Le boom de l’e-commerce en Chine
Pour doper les ventes, il est plutôt judicieux de se lancer dans le e-commerce. « Les Chinois font confiance au commerce en ligne, explique Hélène Hovasse. Ils ont l’impression qu’il y a moins de contrefaçons sur Internet et apprécient le côté pratique de la livraison à domicile. » Les ventes de produits agroalimentaires via Internet devraient d’ailleurs passer de 485,6 millions de dollars en 2011 à 3,1 milliards en 2016. Ainsi, positionner son entreprise sur les réseaux sociaux tels Weibo, fait aujourd’hui partie intégrante d’une stratégie de développement d’entreprise.
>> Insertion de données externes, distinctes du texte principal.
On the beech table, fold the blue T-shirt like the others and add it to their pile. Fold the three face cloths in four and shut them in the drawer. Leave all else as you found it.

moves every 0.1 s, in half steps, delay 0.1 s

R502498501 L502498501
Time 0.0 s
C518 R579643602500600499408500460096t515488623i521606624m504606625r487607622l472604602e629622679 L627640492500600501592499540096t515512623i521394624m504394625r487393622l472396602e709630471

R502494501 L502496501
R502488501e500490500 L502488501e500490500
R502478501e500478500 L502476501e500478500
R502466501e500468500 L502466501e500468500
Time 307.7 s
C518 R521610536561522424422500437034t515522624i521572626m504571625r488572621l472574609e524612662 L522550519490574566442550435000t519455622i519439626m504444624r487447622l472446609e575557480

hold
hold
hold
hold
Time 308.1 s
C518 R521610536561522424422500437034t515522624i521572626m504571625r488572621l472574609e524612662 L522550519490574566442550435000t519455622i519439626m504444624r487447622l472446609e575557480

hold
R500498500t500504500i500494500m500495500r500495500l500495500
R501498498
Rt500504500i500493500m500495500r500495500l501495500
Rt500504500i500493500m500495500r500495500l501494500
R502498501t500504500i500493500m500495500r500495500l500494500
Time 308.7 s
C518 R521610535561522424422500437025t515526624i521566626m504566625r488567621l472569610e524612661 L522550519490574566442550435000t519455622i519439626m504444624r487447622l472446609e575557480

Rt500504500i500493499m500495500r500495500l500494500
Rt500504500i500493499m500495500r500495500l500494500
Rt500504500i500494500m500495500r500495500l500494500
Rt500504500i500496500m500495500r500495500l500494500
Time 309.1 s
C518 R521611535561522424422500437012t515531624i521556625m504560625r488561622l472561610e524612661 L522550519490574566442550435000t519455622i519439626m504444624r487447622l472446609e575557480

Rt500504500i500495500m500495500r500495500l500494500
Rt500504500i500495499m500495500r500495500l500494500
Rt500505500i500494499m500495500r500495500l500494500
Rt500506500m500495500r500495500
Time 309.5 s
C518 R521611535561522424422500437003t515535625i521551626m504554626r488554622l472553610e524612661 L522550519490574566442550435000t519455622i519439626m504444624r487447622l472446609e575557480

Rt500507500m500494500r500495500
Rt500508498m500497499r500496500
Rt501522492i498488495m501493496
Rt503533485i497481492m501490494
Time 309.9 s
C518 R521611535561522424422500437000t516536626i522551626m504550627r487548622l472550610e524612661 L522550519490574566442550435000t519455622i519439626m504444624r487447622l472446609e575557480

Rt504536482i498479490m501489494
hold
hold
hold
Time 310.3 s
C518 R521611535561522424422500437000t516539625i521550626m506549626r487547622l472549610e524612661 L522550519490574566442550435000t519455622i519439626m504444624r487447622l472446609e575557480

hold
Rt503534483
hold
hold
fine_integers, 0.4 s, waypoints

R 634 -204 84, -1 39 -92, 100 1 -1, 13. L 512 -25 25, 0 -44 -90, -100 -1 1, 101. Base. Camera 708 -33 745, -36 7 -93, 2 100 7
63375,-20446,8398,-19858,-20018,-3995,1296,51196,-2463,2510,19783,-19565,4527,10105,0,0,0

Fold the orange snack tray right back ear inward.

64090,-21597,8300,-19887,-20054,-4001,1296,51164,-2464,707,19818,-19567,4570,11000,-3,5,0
RT @agro_media: [#Infographie] #ecommerce >produits #alimentaire qui se vendent le mieux en ligne @agro_media http://t.co/WA5Q1cnUDa
— ajcochard (@ajcochard) 21 Janvier 2014
Mais de plus en plus, le gouvernement chinois incitent les entreprises étrangères à investir dans les pays plutôt que de se contenter des exportations. Et sur ce point, la France est largement dépassée par ses concurrents. Seules 75 IAA françaises sont implantées en Chine, soit 5 % des entreprises du secteur. Pourtant, sur la filière boulangerie par exemple, les opportunités de développement sont importantes. Les chaînes de boulangeries « à la française » sont en plein essor, mais elles sont chinoises ou asiatiques. L’enseigne Paris Baguette est par exemple un chaîne coréenne.
Des investissements chinois encore rares en France
Les investissements chinois en France sont eux-aussi encore rares. Les Chinois investissent en priorité aux Etats-Unis et en Amérique latine dans le secteur de l’agroalimentaire. En Europe, la France est le troisième pays pour les Chinois en termes d’investissements. En plus de l’investissement massif de Synutra, on peut recenser quelques investissements en 2013, dans une entreprises de tracteurs, ou dans l’alimentation animale. Mais c’est surtout le secteur viti-vini qui attire les Chinois. Et si les investissements sont de plus en plus importants dans le bordelais, le rachat d’un vignoble bourguignon en 2012 avait suscité une large levée de boucliers. Les Français sont prêts à investir en Chine, mais pas encore à voir les Chinois investir en France.